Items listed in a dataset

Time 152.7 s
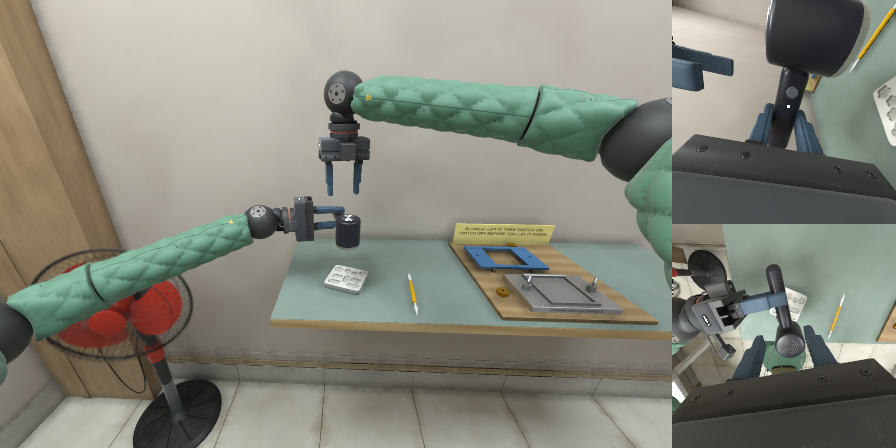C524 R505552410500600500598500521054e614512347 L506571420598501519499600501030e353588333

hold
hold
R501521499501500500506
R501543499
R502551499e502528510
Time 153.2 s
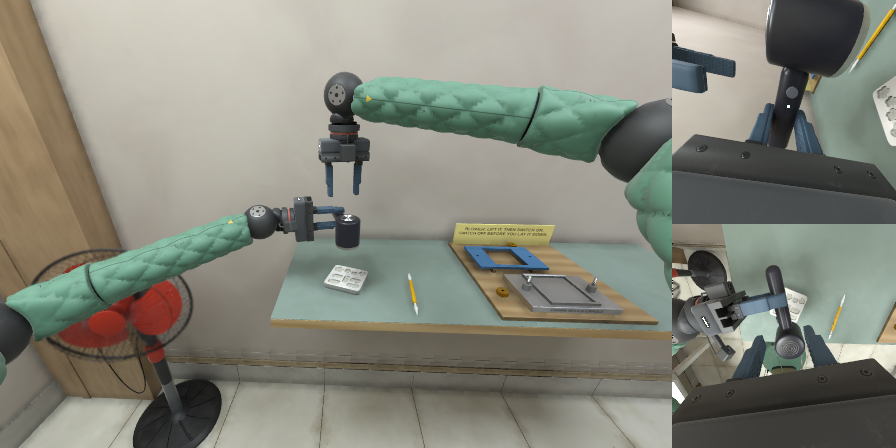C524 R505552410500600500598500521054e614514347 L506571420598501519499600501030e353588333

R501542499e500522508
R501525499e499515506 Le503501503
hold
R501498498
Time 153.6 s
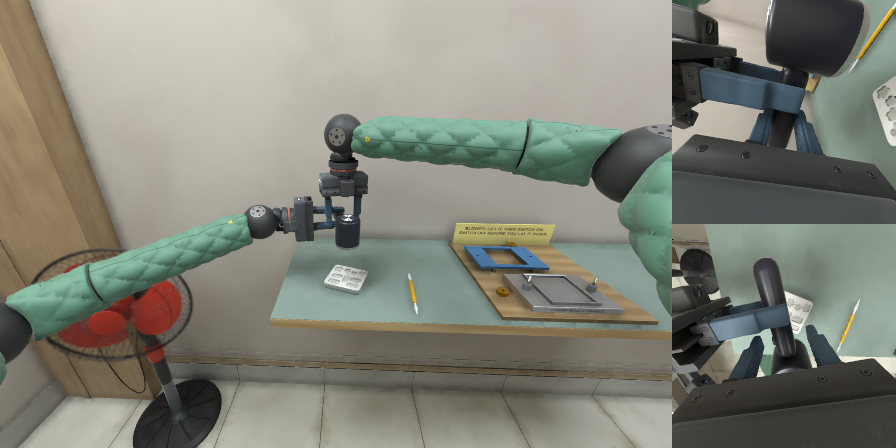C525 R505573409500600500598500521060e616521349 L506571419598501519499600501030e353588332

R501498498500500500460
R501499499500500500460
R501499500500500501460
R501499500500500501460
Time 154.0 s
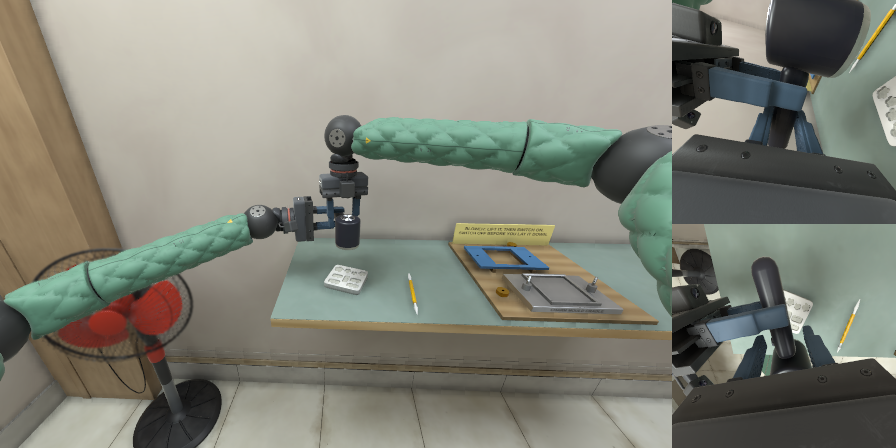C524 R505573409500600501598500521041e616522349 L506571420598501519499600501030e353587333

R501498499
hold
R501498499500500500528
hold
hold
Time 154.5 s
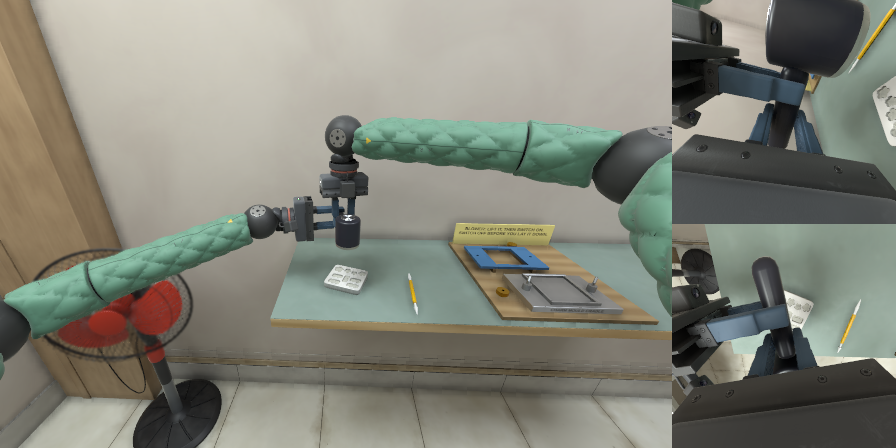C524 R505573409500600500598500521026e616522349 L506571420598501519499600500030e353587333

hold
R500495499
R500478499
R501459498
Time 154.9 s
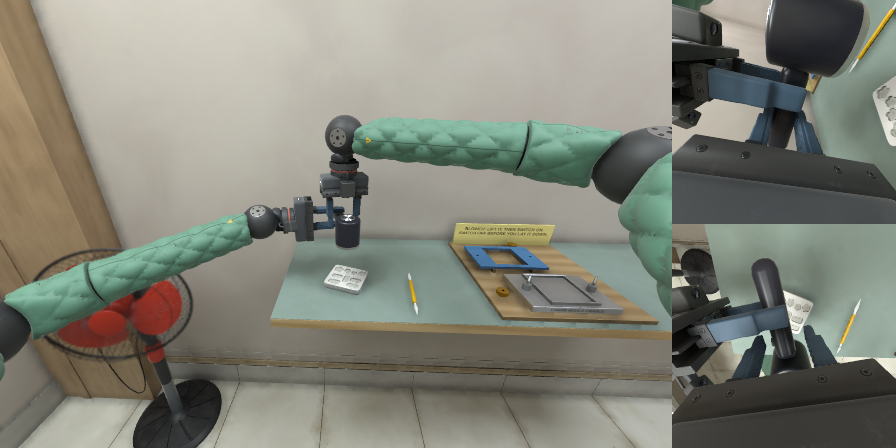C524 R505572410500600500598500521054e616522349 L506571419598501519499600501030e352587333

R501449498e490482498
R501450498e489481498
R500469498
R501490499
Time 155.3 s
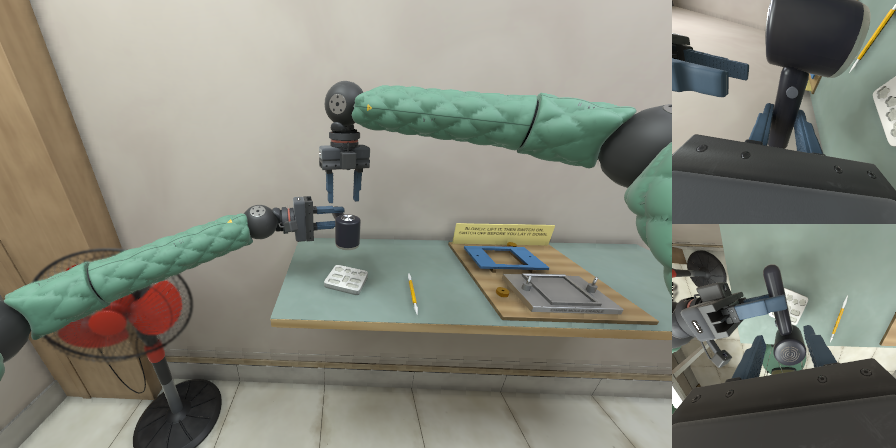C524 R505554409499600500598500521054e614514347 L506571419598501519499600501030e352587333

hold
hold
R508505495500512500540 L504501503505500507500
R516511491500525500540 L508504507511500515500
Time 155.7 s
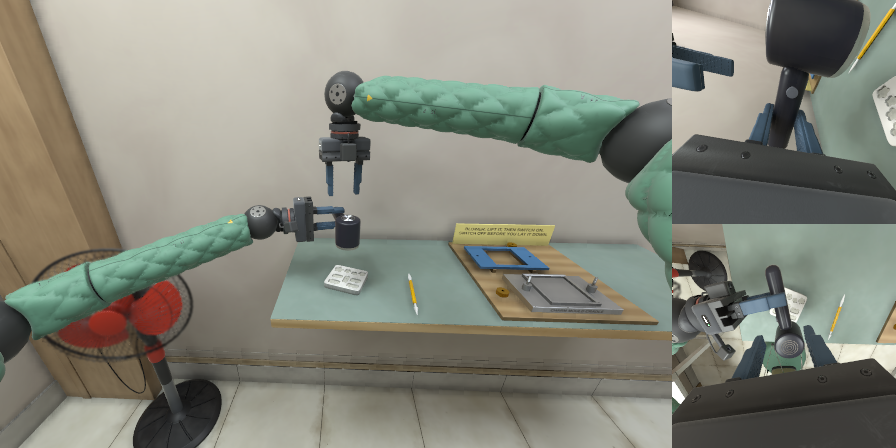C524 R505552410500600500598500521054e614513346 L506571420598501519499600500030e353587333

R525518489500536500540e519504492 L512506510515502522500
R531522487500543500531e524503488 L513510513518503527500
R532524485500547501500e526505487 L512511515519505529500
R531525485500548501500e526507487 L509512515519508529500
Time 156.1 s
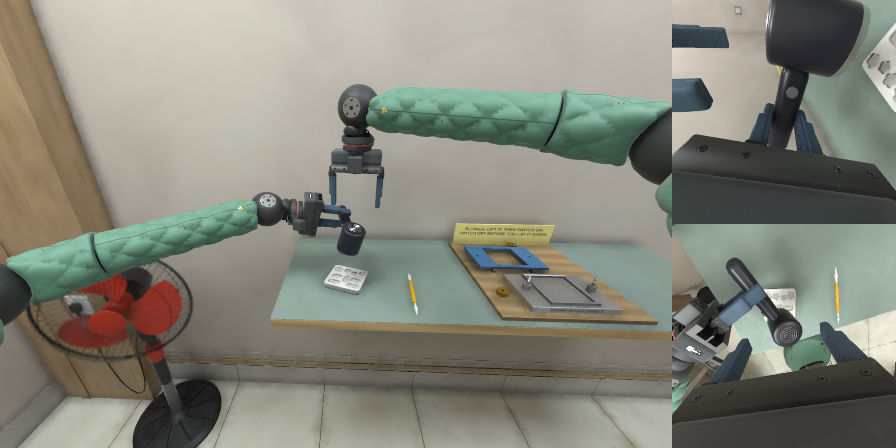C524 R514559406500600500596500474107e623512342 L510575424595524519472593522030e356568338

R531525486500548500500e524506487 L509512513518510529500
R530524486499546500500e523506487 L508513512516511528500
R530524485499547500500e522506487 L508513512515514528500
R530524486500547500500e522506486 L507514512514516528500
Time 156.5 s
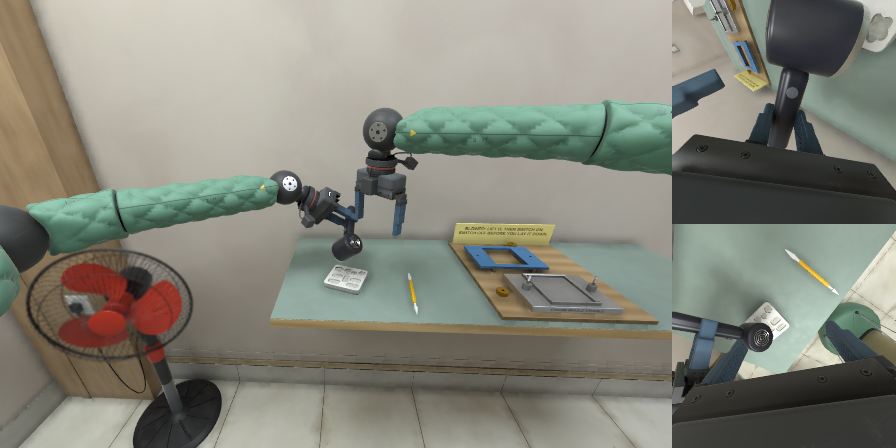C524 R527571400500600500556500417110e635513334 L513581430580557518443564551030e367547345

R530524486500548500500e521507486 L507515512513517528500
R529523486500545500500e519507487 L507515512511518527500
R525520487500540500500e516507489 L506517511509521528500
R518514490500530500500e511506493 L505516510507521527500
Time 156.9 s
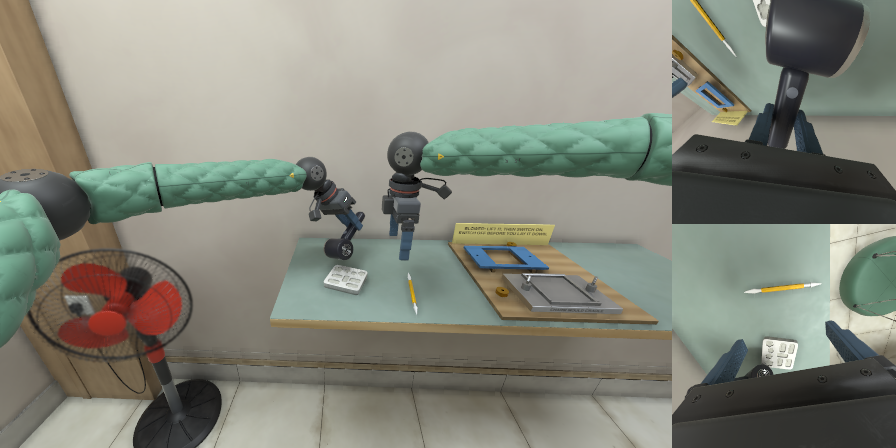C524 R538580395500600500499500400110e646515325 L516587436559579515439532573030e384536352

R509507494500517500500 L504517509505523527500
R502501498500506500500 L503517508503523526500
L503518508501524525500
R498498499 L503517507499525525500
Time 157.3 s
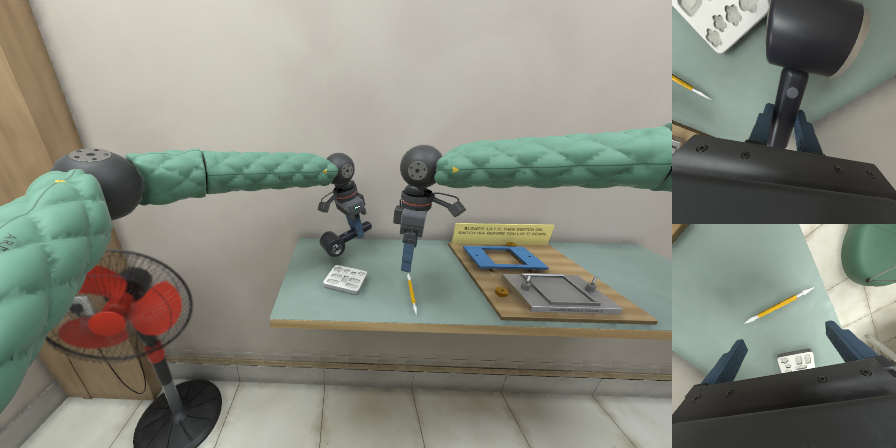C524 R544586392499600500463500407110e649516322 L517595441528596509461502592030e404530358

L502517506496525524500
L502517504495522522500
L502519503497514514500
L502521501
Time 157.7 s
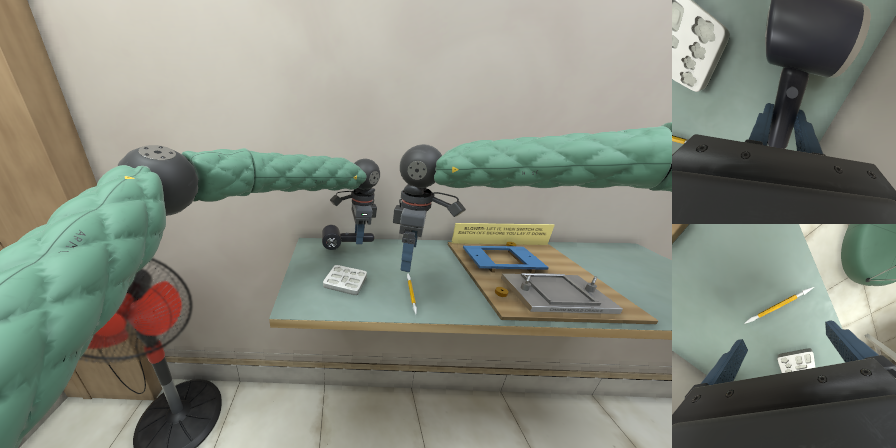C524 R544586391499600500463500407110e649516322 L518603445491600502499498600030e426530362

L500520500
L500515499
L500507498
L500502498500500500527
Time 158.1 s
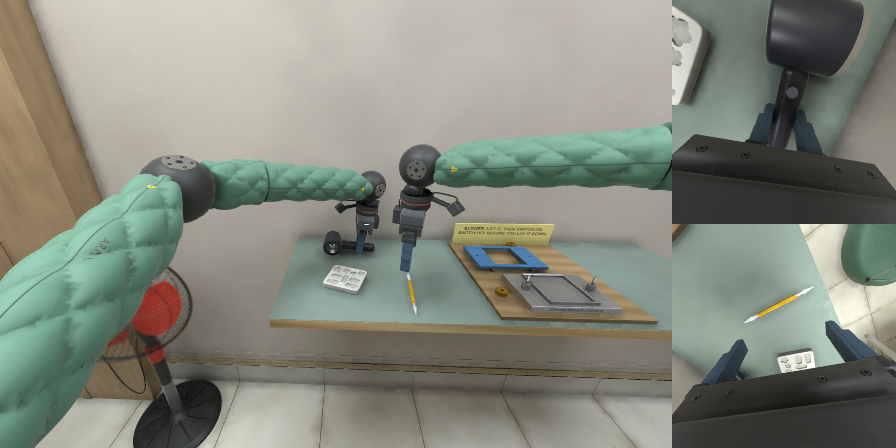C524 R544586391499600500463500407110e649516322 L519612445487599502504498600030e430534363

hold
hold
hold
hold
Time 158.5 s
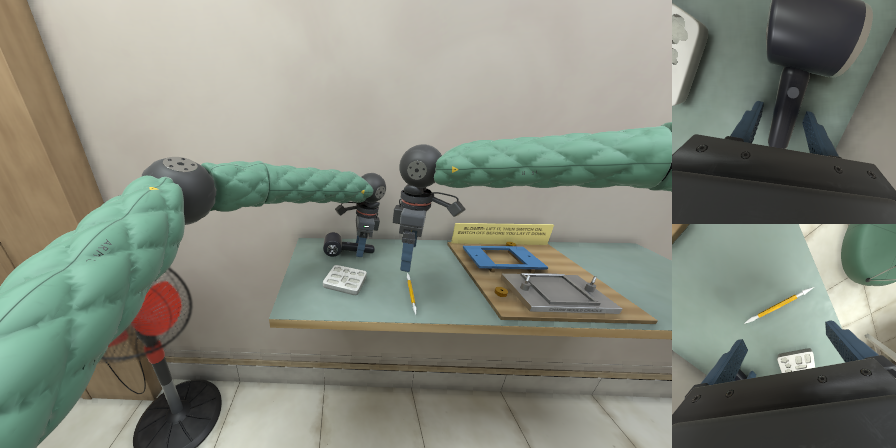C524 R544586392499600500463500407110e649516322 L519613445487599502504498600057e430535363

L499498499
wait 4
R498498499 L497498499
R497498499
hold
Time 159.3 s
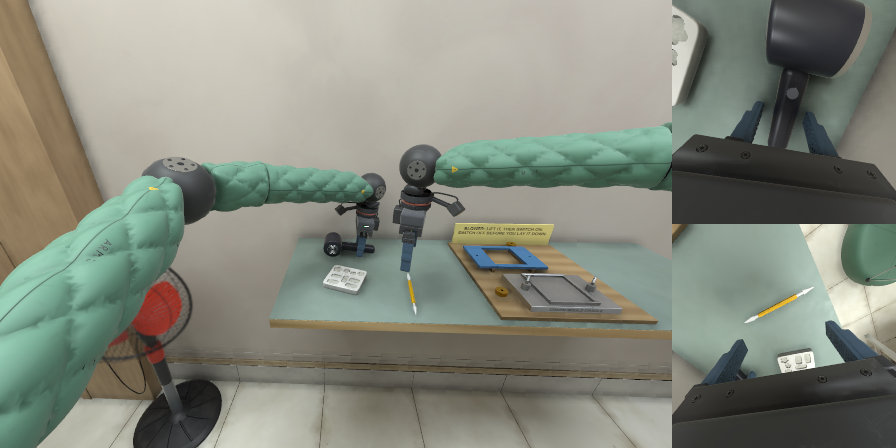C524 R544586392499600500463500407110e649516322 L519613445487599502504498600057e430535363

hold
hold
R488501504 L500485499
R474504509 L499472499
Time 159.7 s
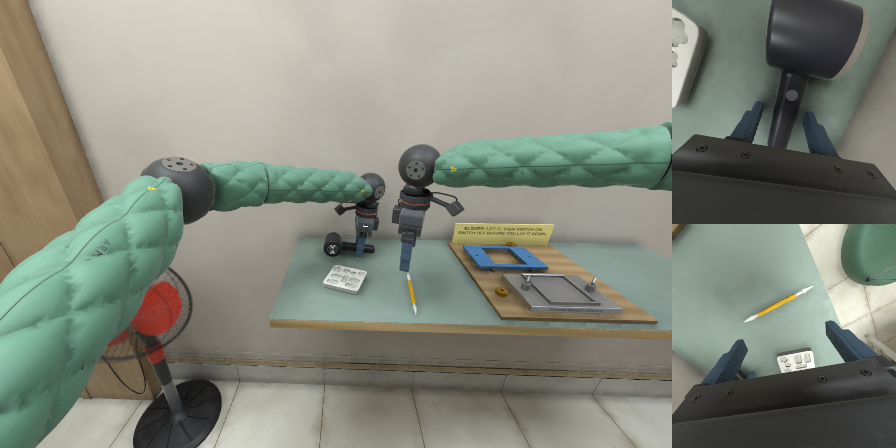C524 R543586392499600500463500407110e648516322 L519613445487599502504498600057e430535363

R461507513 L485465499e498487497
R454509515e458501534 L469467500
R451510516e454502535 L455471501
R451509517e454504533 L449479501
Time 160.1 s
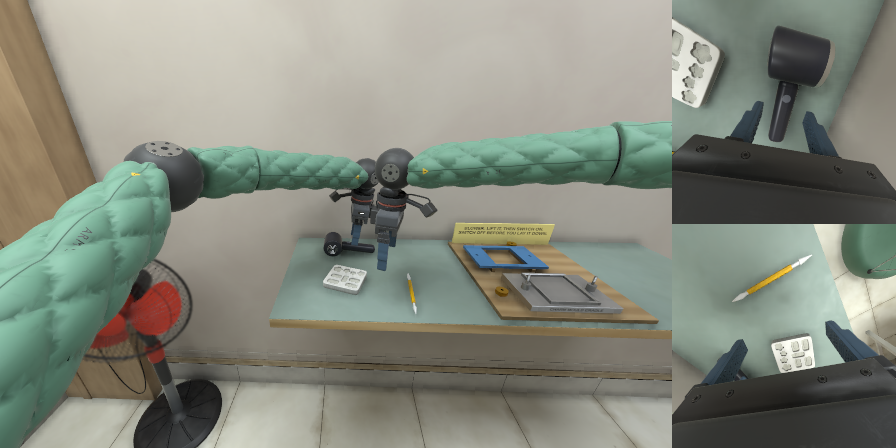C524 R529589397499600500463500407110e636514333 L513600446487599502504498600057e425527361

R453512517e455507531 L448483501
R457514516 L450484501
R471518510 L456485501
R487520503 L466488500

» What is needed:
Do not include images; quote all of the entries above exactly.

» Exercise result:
Time 152.7 s
C524 R505552410500600500598500521054e614512347 L506571420598501519499600501030e353588333

hold
hold
R501521499501500500506
R501543499
R502551499e502528510
Time 153.2 s
C524 R505552410500600500598500521054e614514347 L506571420598501519499600501030e353588333

R501542499e500522508
R501525499e499515506 Le503501503
hold
R501498498
Time 153.6 s
C525 R505573409500600500598500521060e616521349 L506571419598501519499600501030e353588332

R501498498500500500460
R501499499500500500460
R501499500500500501460
R501499500500500501460
Time 154.0 s
C524 R505573409500600501598500521041e616522349 L506571420598501519499600501030e353587333

R501498499
hold
R501498499500500500528
hold
hold
Time 154.5 s
C524 R505573409500600500598500521026e616522349 L506571420598501519499600500030e353587333

hold
R500495499
R500478499
R501459498
Time 154.9 s
C524 R505572410500600500598500521054e616522349 L506571419598501519499600501030e352587333

R501449498e490482498
R501450498e489481498
R500469498
R501490499
Time 155.3 s
C524 R505554409499600500598500521054e614514347 L506571419598501519499600501030e352587333

hold
hold
R508505495500512500540 L504501503505500507500
R516511491500525500540 L508504507511500515500
Time 155.7 s
C524 R505552410500600500598500521054e614513346 L506571420598501519499600500030e353587333

R525518489500536500540e519504492 L512506510515502522500
R531522487500543500531e524503488 L513510513518503527500
R532524485500547501500e526505487 L512511515519505529500
R531525485500548501500e526507487 L509512515519508529500
Time 156.1 s
C524 R514559406500600500596500474107e623512342 L510575424595524519472593522030e356568338

R531525486500548500500e524506487 L509512513518510529500
R530524486499546500500e523506487 L508513512516511528500
R530524485499547500500e522506487 L508513512515514528500
R530524486500547500500e522506486 L507514512514516528500
Time 156.5 s
C524 R527571400500600500556500417110e635513334 L513581430580557518443564551030e367547345

R530524486500548500500e521507486 L507515512513517528500
R529523486500545500500e519507487 L507515512511518527500
R525520487500540500500e516507489 L506517511509521528500
R518514490500530500500e511506493 L505516510507521527500
Time 156.9 s
C524 R538580395500600500499500400110e646515325 L516587436559579515439532573030e384536352

R509507494500517500500 L504517509505523527500
R502501498500506500500 L503517508503523526500
L503518508501524525500
R498498499 L503517507499525525500
Time 157.3 s
C524 R544586392499600500463500407110e649516322 L517595441528596509461502592030e404530358

L502517506496525524500
L502517504495522522500
L502519503497514514500
L502521501
Time 157.7 s
C524 R544586391499600500463500407110e649516322 L518603445491600502499498600030e426530362

L500520500
L500515499
L500507498
L500502498500500500527
Time 158.1 s
C524 R544586391499600500463500407110e649516322 L519612445487599502504498600030e430534363

hold
hold
hold
hold
Time 158.5 s
C524 R544586392499600500463500407110e649516322 L519613445487599502504498600057e430535363

L499498499
wait 4
R498498499 L497498499
R497498499
hold
Time 159.3 s
C524 R544586392499600500463500407110e649516322 L519613445487599502504498600057e430535363

hold
hold
R488501504 L500485499
R474504509 L499472499
Time 159.7 s
C524 R543586392499600500463500407110e648516322 L519613445487599502504498600057e430535363

R461507513 L485465499e498487497
R454509515e458501534 L469467500
R451510516e454502535 L455471501
R451509517e454504533 L449479501
Time 160.1 s
C524 R529589397499600500463500407110e636514333 L513600446487599502504498600057e425527361

R453512517e455507531 L448483501
R457514516 L450484501
R471518510 L456485501
R487520503 L466488500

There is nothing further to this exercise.